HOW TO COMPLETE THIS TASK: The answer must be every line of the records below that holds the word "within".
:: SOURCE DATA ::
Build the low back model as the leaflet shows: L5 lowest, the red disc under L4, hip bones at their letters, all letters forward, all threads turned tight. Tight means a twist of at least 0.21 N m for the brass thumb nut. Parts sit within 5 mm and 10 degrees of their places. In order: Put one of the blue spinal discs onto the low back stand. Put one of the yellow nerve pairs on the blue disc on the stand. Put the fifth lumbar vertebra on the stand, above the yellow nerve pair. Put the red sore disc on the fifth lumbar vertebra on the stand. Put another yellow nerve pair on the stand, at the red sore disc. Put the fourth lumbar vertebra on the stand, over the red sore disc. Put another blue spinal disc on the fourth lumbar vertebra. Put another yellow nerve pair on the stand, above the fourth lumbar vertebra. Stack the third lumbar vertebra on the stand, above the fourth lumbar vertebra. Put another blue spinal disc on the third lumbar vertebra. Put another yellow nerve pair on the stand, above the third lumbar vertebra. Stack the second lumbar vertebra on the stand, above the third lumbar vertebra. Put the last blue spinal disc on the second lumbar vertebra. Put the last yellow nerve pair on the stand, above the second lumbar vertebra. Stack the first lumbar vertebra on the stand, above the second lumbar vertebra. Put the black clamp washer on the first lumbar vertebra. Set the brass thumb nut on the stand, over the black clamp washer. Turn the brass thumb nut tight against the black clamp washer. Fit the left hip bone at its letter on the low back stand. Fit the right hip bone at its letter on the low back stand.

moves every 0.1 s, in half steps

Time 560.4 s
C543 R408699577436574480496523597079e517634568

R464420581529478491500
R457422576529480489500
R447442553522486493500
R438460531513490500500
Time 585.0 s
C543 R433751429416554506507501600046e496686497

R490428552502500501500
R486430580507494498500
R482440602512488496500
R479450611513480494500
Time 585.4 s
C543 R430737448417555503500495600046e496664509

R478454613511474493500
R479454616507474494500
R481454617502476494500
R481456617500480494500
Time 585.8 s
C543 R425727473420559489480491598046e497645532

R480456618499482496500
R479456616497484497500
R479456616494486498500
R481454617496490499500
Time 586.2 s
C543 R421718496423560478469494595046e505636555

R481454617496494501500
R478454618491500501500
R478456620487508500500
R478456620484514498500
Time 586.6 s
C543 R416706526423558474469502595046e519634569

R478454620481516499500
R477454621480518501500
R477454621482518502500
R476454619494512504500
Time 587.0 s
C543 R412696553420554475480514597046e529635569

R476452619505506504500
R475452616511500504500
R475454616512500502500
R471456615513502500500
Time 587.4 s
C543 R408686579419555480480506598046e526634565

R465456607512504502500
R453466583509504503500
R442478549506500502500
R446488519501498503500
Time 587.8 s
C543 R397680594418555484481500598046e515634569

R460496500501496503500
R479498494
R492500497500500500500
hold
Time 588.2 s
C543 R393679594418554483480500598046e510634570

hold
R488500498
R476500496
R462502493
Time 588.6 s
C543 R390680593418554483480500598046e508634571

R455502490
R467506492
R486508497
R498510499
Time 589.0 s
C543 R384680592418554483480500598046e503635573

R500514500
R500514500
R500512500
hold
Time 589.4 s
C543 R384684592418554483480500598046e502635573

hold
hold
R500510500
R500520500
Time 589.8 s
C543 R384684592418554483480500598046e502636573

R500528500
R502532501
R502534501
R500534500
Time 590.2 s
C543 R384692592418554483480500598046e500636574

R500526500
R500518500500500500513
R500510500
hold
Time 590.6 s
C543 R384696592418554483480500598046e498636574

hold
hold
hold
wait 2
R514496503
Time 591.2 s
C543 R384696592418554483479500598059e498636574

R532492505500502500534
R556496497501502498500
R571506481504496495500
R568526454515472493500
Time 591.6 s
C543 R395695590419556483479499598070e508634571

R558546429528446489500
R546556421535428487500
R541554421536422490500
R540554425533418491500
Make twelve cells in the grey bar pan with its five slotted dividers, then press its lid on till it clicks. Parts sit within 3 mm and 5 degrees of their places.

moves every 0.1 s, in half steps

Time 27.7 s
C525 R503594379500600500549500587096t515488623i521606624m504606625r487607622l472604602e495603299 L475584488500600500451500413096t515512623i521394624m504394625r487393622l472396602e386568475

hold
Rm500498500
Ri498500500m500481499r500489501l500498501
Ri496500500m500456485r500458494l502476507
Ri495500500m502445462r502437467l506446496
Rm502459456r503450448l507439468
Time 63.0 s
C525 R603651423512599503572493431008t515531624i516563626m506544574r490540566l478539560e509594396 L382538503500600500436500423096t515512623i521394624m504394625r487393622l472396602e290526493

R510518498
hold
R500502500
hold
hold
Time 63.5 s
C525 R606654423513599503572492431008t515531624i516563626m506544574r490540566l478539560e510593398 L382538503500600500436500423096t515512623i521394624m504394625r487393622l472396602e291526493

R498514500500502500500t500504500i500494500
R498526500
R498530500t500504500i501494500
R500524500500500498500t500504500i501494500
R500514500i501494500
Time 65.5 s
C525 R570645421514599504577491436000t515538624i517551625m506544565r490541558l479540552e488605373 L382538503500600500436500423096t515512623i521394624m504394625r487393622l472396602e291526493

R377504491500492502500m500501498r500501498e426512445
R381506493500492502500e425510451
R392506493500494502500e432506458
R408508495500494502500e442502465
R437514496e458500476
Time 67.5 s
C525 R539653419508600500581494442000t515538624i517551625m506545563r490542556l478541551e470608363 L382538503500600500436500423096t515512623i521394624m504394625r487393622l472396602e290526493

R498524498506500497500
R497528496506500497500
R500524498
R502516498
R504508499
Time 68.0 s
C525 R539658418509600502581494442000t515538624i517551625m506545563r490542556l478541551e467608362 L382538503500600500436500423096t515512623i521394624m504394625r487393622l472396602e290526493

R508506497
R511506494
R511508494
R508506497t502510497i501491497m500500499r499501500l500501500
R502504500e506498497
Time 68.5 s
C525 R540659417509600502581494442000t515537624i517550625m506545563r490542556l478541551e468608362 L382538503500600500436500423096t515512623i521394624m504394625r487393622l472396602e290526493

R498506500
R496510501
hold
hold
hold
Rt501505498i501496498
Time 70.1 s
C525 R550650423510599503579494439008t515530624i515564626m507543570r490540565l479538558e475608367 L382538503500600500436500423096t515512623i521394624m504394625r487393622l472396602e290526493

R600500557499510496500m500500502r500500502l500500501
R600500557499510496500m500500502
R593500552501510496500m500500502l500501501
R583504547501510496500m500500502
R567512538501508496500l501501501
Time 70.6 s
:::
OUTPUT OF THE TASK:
Build the low back model as the leaflet shows: L5 lowest, the red disc under L4, hip bones at their letters, all letters forward, all threads turned tight. Tight means a twist of at least 0.21 N m for the brass thumb nut. Parts sit within 5 mm and 10 degrees of their places. In order: Put one of the blue spinal discs onto the low back stand. Put one of the yellow nerve pairs on the blue disc on the stand. Put the fifth lumbar vertebra on the stand, above the yellow nerve pair. Put the red sore disc on the fifth lumbar vertebra on the stand. Put another yellow nerve pair on the stand, at the red sore disc. Put the fourth lumbar vertebra on the stand, over the red sore disc. Put another blue spinal disc on the fourth lumbar vertebra. Put another yellow nerve pair on the stand, above the fourth lumbar vertebra. Stack the third lumbar vertebra on the stand, above the fourth lumbar vertebra. Put another blue spinal disc on the third lumbar vertebra. Put another yellow nerve pair on the stand, above the third lumbar vertebra. Stack the second lumbar vertebra on the stand, above the third lumbar vertebra. Put the last blue spinal disc on the second lumbar vertebra. Put the last yellow nerve pair on the stand, above the second lumbar vertebra. Stack the first lumbar vertebra on the stand, above the second lumbar vertebra. Put the black clamp washer on the first lumbar vertebra. Set the brass thumb nut on the stand, over the black clamp washer. Turn the brass thumb nut tight against the black clamp washer. Fit the left hip bone at its letter on the low back stand. Fit the right hip bone at its letter on the low back stand.
Make twelve cells in the grey bar pan with its five slotted dividers, then press its lid on till it clicks. Parts sit within 3 mm and 5 degrees of their places.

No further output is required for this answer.